With regard to Count 3 of the counterclaim, the plain language of 11 U.S.C. § 544(a)(1) does not support the Trustee's cause of action. This section, in conjunction with N.J.S.A. 12A:9-317, permits a trustee to stand in the shoes of a judicial lien creditor of the debtor, and to take priority over certain creditors of the debtor. Emphasizing the words "of the debtor," it becomes evident that the Trustee may not use § 544 as a tool to avoid the claims or lien interests held by creditors of anon-debtor, in this case Vanguard. That the Trustee may allege certain wrongful conduct by GECC or knowledge of wrongful conduct by Allserve is of no moment. While the Trustee's claims in Counts 1, 2, 4 and 5 require proof of some type of knowledge, intent or bad faith on the transferee's part, and likewise involve allegations under an alter ego theory, his effort to avoid GECC's lien under 11 U.S.C. § 544(a)(1) and N.J.S.A. 12A:9-317 does not require such a showing. Rather these sections act in a vacuum to strictly address priority among and between lienholders. As the Court suggested at oral argument, a wholly innocent and undisputed good faith lender to Vanguard, which extended credit and took a lien on Vanguard's assets after the Allserve bankruptcy filing, would likewise find its lien ensnared in the Trustee's lien avoidance trap. To allow the Trustee to do so would create a significant hardship on innocent parties and wreak havoc in the commercial lending industry — giving rise to serious public policy implications. If a trustee were permitted to use the avoidance powers of § 544(a) in such a manner, any creditor lending to a non-debtor entity would face a nearly unavoidable risk of having its lien avoided by a bankruptcy trustee of a third party. In fact, the only safeguard a lendor may have in such a situation is to demand an opinion letter from the borrower in order to determine that its interests are secure from a trustee's alter ego attacks, unnecessarily increasing the costs of financing. Accordingly, this Court finds that GECC's motion to dismiss as it relates to Count 3 of the Trustee's counterclaim is GRANTED.
III. CONCLUSION
GECC's motion to dismiss is DENIED as to Counts 1, 2, 4 and 5, and GRANTED as to Count 3.
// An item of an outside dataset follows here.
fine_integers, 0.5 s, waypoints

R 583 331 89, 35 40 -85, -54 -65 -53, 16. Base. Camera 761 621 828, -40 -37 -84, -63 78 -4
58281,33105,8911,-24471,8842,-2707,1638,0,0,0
NOTICE OF JUDGMENT OR ORDER Pursuant to Fed.R.Bankr.P. 9022
Please be advised that on May 17, 2007, the court entered the following judgment or order on the court's docket in the above-captioned case:
Document Number: 46 — 20
Opinion (related document:[20] Motion to Dismiss Adversary Proceeding filed by Intervenor General Electric Capital Corporation). The following parties were served: Plaintiff, Plaintiff's Attorney, Defendant, Defendant's Attorney, Intervenor and Intervenor's attorney. Signed on 5/17/2007 (mrg)
Parties may review the order by accessing it through PACER or the court's electronic case filing system (CM/ECF). Public terminals for viewing are also available at the courthouse in each vicinage.